Poor transport facilities for serious patients a major cause of death in Pakistan
Over 200 patients received expired in six months at allied hospitals
Rawalpindi
From January to July 2016, over 200 critical patients could not survive while transporting to the three allied hospitals in town mainly because of poor transport facilities and all such patients were labelled as “Received Expired”.
These patients were alive when shifting was started but died on way to hospitals or died in minutes after reaching the hospitals because of a number of factors that exacerbated the critical condition of such patients showing that there is no concept of retrieval medicine in Pakistan.
From January to July this year, as many as 61 patients were received expired by Holy Family Hospital, 74 by Benazir Bhutto Hospital and 71 by District Headquarters Hospital, said Intensive Care Consultant at HFH Dr. Muhammad Haroon while talking to ‘The News’ on Sunday.
He said a survey conducted by a group of critical care physicians revealed the shocking data. Death of over 200 patients while transporting to hospitals in six months period in one district show that the concept of retrieval medicine is much poor in the country, he said.

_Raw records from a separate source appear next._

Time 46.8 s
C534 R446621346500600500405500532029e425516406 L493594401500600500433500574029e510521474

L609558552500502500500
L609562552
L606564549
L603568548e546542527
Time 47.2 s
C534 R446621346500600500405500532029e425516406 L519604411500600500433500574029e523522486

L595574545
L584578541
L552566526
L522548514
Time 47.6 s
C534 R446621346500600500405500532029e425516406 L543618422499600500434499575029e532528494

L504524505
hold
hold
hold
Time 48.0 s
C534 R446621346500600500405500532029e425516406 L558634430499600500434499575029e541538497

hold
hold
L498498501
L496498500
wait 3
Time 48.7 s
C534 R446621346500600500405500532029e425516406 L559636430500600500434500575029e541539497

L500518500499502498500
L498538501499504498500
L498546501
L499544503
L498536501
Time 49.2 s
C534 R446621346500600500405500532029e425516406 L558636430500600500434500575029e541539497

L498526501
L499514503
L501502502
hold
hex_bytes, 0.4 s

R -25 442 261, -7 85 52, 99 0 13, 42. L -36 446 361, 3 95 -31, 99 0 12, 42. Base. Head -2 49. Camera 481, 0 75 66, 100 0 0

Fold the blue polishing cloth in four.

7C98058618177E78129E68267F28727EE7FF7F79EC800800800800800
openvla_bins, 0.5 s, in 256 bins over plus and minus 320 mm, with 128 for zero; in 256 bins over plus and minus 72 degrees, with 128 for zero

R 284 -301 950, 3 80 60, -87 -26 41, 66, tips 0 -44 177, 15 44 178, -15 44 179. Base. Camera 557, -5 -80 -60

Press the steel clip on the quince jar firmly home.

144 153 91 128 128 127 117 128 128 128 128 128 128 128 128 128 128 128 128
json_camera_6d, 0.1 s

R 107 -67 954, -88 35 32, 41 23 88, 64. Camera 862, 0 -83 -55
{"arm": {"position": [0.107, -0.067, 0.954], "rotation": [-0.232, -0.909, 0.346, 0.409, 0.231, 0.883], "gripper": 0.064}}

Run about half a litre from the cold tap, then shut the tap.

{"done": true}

Retrieval medicine is a major branch of health system that deals with safe transport of critical patients from one place to other. The major components of retrieval medicine include fully equipped and functional ambulances lead by well trained experienced doctors and paramedics/nurses.
Dr. Haroon said in developed countries, the most senior doctor usually shifts a critical patient but in Pakistan the most junior doctor is given the job all the times.
Talking of the factors that worsen the condition of critical patients on way to hospital, he said unavailability of trained doctor and paramedics in ambulance, absence of basic life support on way to hospital, traffic blockades, and lack of lifesaving equipment inside the ambulances were found among major factors. It was also found that in a number of cases, the family members brought patient in personal vehicles instead of calling an ambulance with no airway and breathing support while in almost all cases, no information was given to receiving hospital before shifting, he said.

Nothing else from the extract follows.